Purpose: Generalized (g-) computation is a useful tool for causal inference in epidemiology. However, in settings when the outcome is a survival time subject to right censoring, the standard pooled logistic regression approach to g-computation requires arbitrary discretization of time, parametric modeling of the baseline hazard function, and the need to expand one's dataset. We illustrate a semiparametric Breslow estimator for g-computation with time-fixed treatments and survival outcomes that is not subject to these limitations.
Methods: We compare performance of the Breslow g-computation estimator to the pooled logistic g-computation estimator in simulations and illustrate both approaches to estimate the effect of a 3-drug vs 2-drug antiretroviral therapy regimen among people with HIV.
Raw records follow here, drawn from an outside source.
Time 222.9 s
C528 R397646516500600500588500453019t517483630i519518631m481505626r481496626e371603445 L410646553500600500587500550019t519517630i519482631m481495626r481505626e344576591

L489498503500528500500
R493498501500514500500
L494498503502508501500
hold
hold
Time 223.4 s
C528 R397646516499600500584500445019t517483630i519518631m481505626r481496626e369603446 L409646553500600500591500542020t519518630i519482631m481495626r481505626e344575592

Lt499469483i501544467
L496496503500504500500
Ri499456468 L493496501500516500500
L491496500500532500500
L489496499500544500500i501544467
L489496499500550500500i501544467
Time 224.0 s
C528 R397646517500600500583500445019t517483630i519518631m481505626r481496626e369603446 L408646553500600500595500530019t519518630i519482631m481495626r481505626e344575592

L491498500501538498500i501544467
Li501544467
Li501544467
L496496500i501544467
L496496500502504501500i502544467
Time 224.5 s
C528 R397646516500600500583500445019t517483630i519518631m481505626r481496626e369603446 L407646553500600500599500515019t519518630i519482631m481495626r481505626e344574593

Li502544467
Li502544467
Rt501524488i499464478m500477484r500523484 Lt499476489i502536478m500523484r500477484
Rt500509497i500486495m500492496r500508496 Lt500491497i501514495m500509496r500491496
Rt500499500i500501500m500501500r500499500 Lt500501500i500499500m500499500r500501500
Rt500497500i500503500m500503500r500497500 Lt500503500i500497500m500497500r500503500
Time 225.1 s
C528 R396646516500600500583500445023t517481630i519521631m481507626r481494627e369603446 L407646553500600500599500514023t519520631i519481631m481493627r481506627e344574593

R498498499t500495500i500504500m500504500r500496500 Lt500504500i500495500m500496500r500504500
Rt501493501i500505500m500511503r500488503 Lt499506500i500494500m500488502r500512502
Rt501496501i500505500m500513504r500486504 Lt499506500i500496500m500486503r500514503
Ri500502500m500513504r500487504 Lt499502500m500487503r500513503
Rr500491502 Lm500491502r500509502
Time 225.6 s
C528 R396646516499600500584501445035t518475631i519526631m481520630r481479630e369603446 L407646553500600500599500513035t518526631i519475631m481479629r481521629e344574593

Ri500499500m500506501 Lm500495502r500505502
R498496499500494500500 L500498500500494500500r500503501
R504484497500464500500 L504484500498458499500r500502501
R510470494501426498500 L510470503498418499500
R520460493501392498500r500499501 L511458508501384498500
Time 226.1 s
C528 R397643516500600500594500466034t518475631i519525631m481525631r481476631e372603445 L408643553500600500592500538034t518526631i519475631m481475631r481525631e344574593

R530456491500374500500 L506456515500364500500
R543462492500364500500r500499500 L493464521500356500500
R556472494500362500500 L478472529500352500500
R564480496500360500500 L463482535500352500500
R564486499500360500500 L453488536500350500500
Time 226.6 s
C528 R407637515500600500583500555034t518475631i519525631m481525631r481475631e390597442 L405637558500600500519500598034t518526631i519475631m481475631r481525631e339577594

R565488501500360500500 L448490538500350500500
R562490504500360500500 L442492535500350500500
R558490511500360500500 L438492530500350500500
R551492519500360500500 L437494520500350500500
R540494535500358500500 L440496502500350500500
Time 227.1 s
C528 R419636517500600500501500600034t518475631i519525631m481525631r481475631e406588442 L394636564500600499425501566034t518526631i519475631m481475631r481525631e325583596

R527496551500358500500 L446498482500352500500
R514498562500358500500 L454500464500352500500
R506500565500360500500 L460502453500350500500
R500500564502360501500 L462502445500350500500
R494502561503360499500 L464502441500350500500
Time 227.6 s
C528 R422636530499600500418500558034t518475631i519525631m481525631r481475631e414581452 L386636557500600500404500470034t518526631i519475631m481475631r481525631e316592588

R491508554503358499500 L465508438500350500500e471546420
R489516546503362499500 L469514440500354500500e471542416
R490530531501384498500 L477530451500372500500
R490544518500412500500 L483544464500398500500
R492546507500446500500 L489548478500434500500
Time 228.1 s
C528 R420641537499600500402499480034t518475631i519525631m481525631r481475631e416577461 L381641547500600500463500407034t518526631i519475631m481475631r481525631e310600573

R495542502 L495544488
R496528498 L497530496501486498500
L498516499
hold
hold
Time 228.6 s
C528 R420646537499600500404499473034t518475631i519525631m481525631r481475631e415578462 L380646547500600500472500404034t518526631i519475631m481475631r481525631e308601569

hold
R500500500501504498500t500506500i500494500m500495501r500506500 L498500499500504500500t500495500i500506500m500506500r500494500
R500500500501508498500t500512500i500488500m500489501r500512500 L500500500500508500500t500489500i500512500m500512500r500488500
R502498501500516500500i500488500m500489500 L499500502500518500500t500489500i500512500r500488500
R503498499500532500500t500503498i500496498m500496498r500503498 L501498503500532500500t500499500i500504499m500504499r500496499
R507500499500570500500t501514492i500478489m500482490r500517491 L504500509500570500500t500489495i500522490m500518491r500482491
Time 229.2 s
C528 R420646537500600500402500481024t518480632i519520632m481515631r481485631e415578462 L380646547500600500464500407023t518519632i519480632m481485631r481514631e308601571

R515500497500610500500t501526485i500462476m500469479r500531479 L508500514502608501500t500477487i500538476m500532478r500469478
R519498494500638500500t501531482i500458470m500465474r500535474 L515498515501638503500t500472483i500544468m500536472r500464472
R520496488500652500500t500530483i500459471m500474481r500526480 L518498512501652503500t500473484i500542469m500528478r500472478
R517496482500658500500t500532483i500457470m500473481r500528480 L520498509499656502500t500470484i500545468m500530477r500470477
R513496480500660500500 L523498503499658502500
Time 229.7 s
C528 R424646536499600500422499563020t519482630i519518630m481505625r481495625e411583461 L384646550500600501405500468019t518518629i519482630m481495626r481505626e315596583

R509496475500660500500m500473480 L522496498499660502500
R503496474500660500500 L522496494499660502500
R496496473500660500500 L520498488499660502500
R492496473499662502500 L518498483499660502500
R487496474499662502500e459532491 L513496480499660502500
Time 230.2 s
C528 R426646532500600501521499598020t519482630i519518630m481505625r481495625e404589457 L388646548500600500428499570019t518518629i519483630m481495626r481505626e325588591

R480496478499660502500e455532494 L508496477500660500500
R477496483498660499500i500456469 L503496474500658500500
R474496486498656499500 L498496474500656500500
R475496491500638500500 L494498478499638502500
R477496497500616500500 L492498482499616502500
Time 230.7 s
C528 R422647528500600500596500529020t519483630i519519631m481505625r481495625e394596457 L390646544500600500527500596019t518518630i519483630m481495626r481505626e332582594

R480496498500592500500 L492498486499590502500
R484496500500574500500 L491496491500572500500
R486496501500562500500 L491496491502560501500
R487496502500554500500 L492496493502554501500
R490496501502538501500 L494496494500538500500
Results: In simulations, both approaches performed well at the end of follow-up. The pooled logistic approach was biased at times between the endpoints of the discrete time intervals used, while the Breslow approach was not. In the example, both approaches estimated a 1-year risk difference of about 6 % in favor of the 3-drug regimen, but the shape of the survival curves differed.
Conclusions: The Breslow g-computation estimator of counterfactual risk functions does not rely on strong parametric assumptions about the time-to-event distribution or onerous dataset expansions.
Keywords: Antiretroviral therapy; Causation; G-computation; HIV; Pharmacoepidemiology; Survival Analysis.